Derek slanted a look down at the ground, not
wanting to look at the card. He felt duly embarrassed and deeply
depressed. It was like scoring on your own goalie by accident.
People wanting to console you would just as soon kick you in the
butt.
"Sawchuk's rookie card ... 1951-52
Parkhearse."
The words escaped Derek's mouth in the
forlorn tone of a eulogy. They had lost the zip and salesmanship
with which he'd hoped to impress the dealer. His father had given
him the card as a Christmas present when Derek was ten. He'd looked
into his Dad's eyes like he'd just been handed the sword from the
stone. It was one of those special moments when he'd seen in his
father's eyes the wisdom ... the guile ... and -- just after the
wink -- the warmth.
His father told him about Terry Sawchuk ...

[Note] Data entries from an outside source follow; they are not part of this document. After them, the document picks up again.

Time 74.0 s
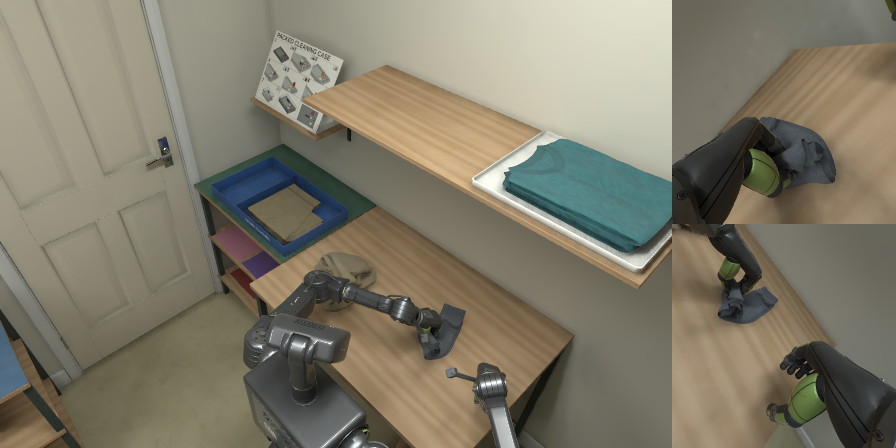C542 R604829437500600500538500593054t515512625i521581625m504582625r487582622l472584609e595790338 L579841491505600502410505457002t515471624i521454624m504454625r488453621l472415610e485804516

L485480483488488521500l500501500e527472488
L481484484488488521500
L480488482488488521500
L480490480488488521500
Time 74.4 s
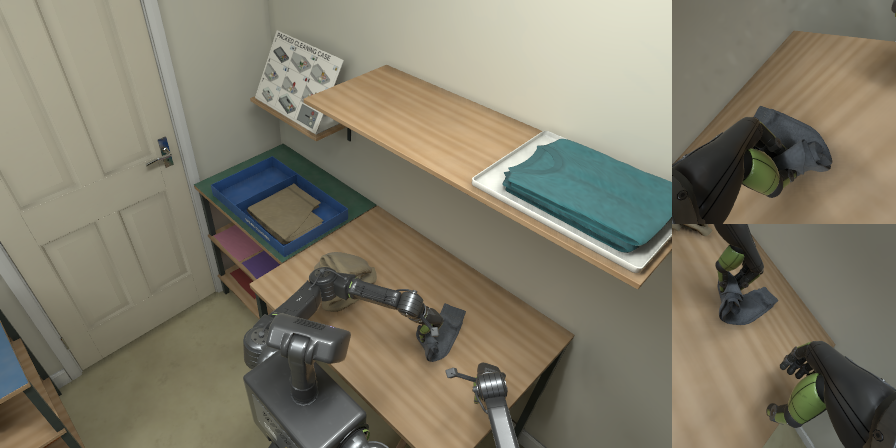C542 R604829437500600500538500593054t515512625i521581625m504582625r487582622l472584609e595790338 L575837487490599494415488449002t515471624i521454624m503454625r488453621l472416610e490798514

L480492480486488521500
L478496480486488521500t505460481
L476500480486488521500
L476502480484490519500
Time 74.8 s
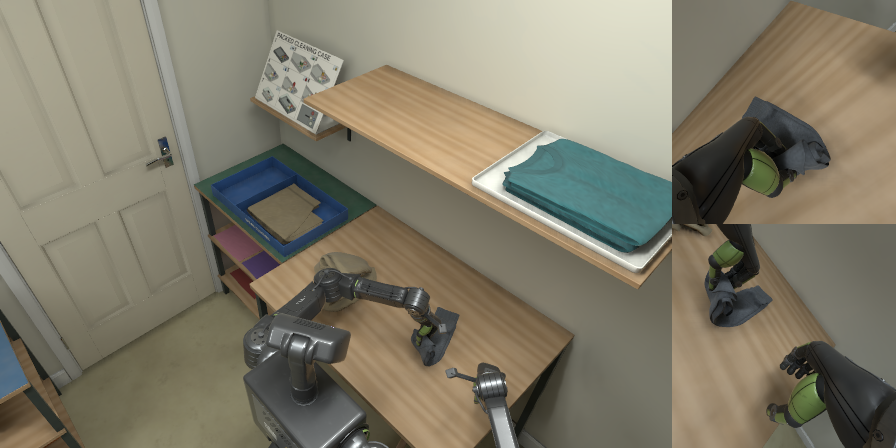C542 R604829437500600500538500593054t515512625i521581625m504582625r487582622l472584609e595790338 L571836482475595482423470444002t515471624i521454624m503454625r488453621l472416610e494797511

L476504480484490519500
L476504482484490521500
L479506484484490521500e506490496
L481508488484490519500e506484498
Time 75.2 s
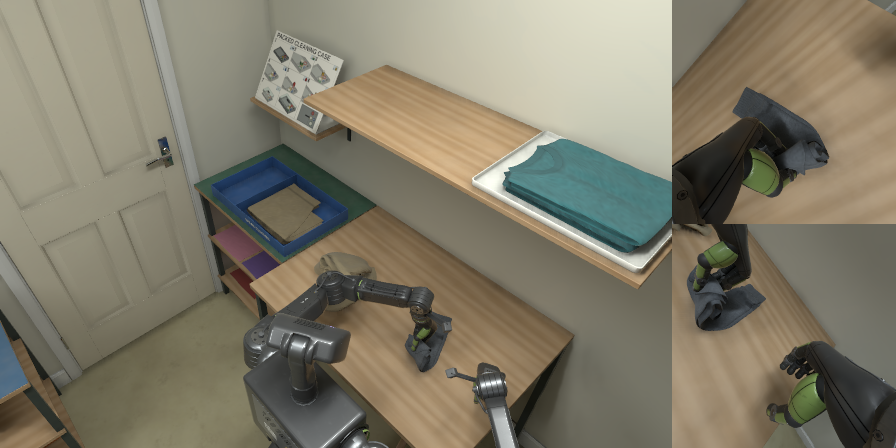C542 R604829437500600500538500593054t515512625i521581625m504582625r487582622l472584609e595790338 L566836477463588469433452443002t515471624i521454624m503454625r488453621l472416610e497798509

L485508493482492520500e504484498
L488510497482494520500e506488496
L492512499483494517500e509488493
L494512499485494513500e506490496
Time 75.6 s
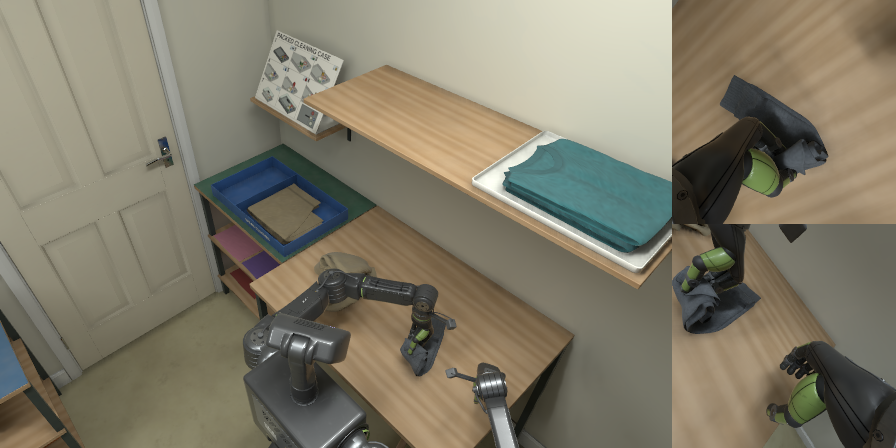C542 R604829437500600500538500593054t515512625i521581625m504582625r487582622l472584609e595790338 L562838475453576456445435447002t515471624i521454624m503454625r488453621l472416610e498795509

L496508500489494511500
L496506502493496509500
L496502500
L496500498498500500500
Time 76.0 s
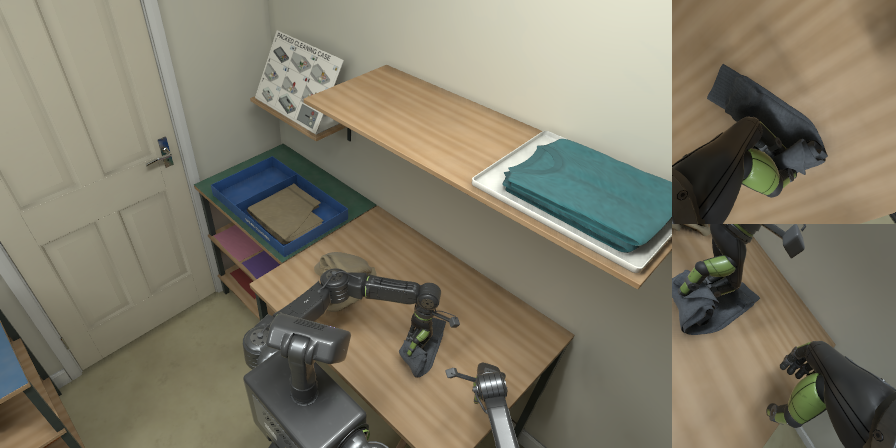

how the goalie had played for Toronto after breaking in with
Detroit in 1949-50. How Sawchuk played on three Stanley Cup winners
in a 21-year career that spanned four decades. How he'd
accomplished a record that would never be broken ... 103 shut-outs.
Then came his untimely death ...
April 29, 1970 ... Sawchuk and teammate Ron
Stewart exit the E & J Pub in Long Beach on Long Island after a
few wobbly pops. On their way home, they get into a heated
argument. They scuffle in the yard of the home they share in nearby
East Atlantic Beach. Terry lands awkwardly and suffers internal
injuries. He dies soon after in the hospital. A career that spanned
1077 games and thousands more sprawls to the ice, ended abruptly
with one in his own front yard.
Derek had sworn he would pass the card on to
his own son. His father had patted him on the head and told him to,
"just have fun with it."
The dealer let out a low whistle. He marveled
at it for a few seconds more and placed it back on the counter.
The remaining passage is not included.